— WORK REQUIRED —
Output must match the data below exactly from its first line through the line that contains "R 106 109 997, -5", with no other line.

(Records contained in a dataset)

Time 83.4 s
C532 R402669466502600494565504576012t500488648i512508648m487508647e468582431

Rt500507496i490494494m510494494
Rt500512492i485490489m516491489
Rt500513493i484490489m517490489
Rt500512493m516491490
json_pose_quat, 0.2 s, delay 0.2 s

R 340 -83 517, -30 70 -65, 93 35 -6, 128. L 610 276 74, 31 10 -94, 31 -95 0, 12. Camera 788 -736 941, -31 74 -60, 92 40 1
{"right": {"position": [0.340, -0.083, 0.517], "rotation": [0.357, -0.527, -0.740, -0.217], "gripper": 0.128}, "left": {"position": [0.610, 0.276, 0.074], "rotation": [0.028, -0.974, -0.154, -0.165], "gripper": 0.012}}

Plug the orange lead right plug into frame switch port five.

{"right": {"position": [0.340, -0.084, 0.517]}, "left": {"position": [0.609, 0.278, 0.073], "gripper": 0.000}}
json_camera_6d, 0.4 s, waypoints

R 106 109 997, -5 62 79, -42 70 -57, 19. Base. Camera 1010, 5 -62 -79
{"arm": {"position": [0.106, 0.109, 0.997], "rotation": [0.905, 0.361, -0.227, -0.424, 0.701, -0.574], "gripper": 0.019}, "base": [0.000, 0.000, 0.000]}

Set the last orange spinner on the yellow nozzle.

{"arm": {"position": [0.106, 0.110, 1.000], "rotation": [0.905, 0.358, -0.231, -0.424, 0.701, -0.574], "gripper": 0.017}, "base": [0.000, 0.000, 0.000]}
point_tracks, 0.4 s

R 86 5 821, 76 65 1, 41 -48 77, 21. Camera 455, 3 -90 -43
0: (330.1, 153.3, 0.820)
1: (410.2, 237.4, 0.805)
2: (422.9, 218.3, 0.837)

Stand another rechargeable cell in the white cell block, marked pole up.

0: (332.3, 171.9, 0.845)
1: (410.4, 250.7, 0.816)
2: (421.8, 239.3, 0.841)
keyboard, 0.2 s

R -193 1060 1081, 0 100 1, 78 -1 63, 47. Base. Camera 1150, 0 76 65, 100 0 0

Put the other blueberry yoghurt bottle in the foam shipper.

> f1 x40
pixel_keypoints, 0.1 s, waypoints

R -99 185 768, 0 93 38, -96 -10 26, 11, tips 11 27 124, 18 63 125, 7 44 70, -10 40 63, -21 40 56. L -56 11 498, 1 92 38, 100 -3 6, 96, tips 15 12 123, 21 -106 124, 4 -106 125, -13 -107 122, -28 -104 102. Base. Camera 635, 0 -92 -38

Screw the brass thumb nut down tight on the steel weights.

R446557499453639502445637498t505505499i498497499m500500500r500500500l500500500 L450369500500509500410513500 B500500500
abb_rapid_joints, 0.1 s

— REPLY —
Time 83.4 s
C532 R402669466502600494565504576012t500488648i512508648m487508647e468582431

Rt500507496i490494494m510494494
Rt500512492i485490489m516491489
Rt500513493i484490489m517490489
Rt500512493m516491490
json_pose_quat, 0.2 s, delay 0.2 s

R 340 -83 517, -30 70 -65, 93 35 -6, 128. L 610 276 74, 31 10 -94, 31 -95 0, 12. Camera 788 -736 941, -31 74 -60, 92 40 1
{"right": {"position": [0.340, -0.083, 0.517], "rotation": [0.357, -0.527, -0.740, -0.217], "gripper": 0.128}, "left": {"position": [0.610, 0.276, 0.074], "rotation": [0.028, -0.974, -0.154, -0.165], "gripper": 0.012}}

Plug the orange lead right plug into frame switch port five.

{"right": {"position": [0.340, -0.084, 0.517]}, "left": {"position": [0.609, 0.278, 0.073], "gripper": 0.000}}
json_camera_6d, 0.4 s, waypoints

R 106 109 997, -5 62 79, -42 70 -57, 19. Base. Camera 1010, 5 -62 -79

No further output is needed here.